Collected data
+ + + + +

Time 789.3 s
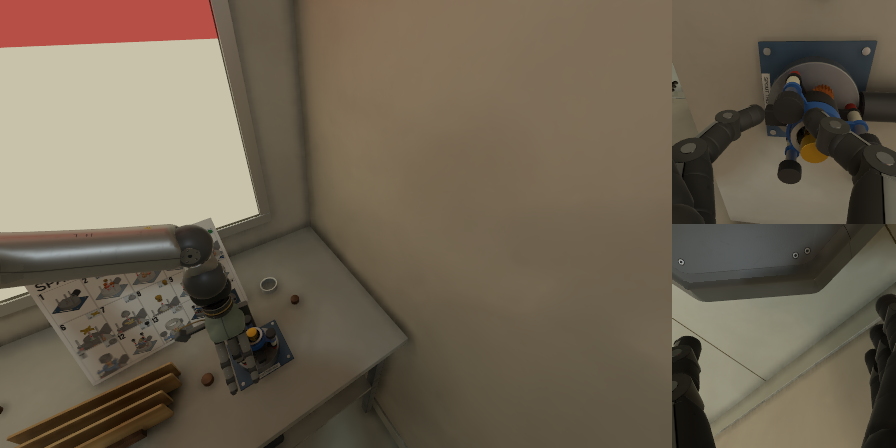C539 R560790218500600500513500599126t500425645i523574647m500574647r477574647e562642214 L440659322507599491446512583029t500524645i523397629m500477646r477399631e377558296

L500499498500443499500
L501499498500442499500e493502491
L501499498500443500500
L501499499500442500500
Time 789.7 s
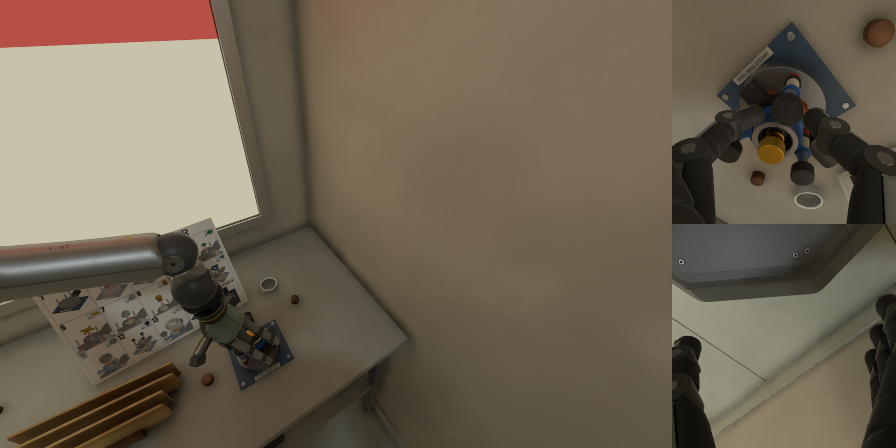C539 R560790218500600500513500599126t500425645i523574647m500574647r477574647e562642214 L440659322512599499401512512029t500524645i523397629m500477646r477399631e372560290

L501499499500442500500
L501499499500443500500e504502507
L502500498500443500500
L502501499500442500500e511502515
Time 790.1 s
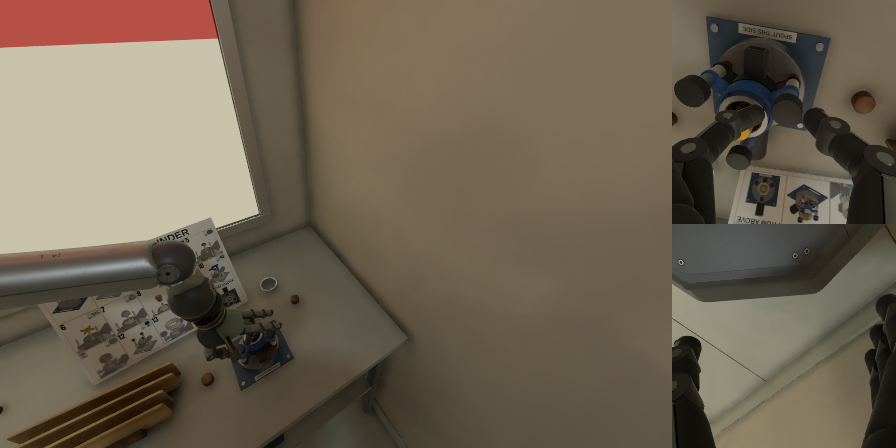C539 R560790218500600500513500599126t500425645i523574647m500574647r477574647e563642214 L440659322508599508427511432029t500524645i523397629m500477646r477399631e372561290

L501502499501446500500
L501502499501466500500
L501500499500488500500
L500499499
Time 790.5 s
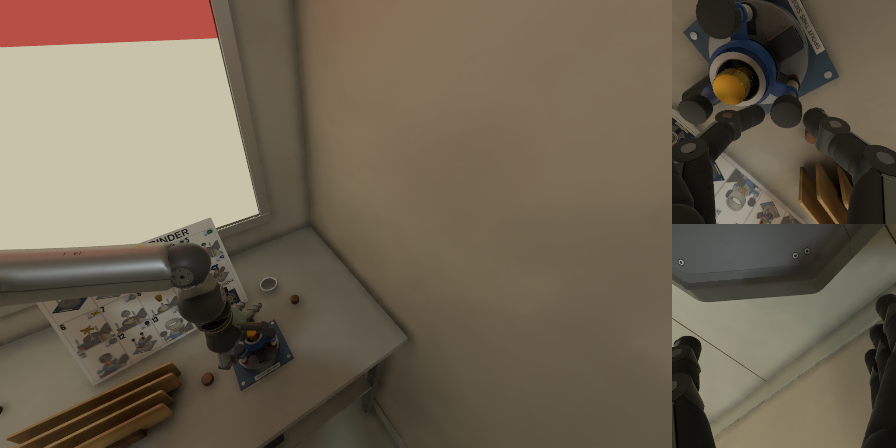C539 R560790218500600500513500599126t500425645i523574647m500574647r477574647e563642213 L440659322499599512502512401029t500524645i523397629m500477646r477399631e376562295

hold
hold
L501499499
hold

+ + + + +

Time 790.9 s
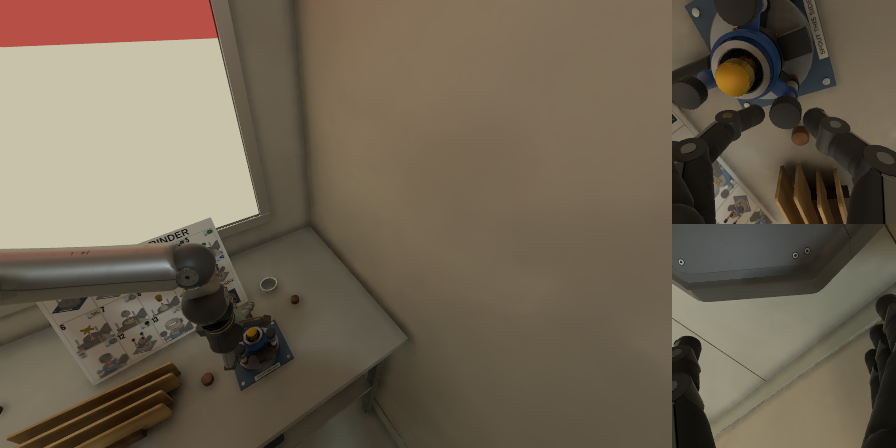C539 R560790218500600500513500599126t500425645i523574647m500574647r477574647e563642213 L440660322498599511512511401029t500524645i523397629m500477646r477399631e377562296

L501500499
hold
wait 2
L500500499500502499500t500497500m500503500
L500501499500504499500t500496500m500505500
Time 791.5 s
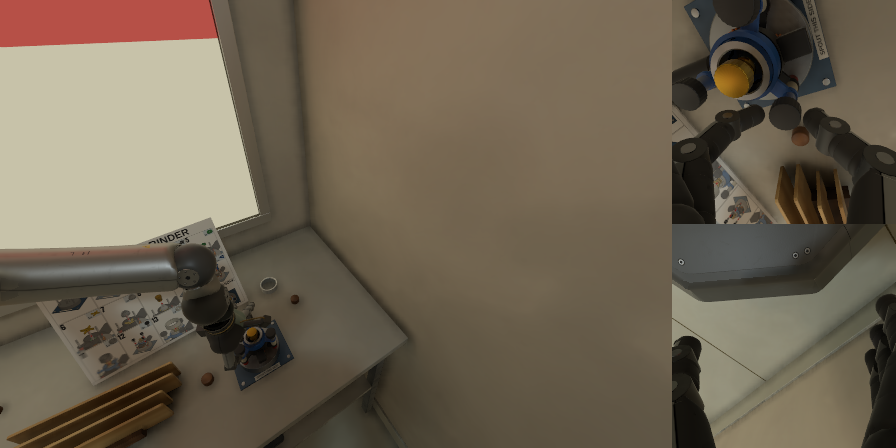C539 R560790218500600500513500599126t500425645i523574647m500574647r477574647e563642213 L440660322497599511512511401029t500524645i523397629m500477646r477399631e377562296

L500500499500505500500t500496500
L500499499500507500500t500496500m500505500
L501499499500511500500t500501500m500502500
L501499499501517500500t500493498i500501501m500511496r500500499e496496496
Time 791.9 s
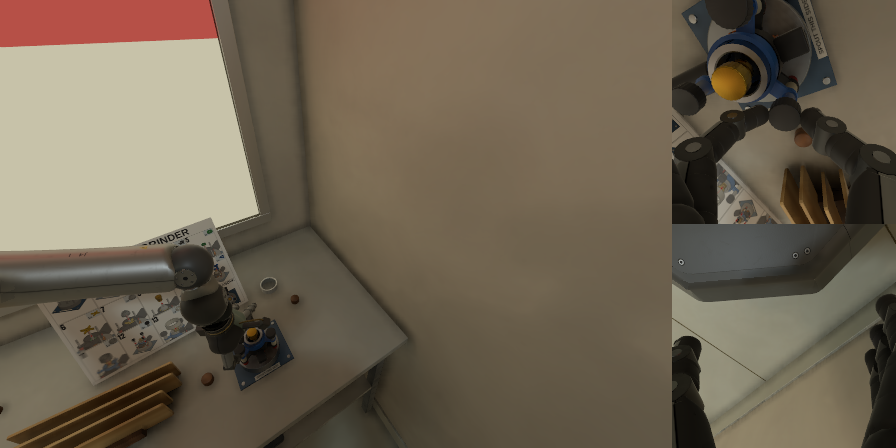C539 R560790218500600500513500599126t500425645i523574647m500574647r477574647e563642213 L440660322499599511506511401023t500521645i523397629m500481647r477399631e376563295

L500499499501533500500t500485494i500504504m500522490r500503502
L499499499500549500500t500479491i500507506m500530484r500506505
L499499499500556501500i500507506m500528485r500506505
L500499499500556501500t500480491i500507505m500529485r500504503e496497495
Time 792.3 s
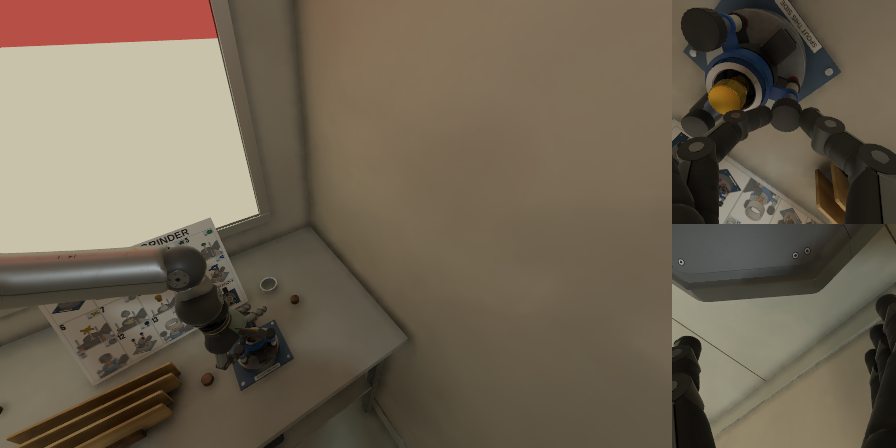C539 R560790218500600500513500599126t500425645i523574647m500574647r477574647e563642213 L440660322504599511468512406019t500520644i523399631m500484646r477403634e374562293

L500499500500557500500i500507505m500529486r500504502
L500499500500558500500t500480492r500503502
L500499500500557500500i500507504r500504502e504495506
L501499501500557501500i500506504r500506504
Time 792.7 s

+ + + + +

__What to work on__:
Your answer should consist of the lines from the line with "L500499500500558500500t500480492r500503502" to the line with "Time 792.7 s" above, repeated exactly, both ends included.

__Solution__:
L500499500500558500500t500480492r500503502
L500499500500557500500i500507504r500504502e504495506
L501499501500557501500i500506504r500506504
Time 792.7 s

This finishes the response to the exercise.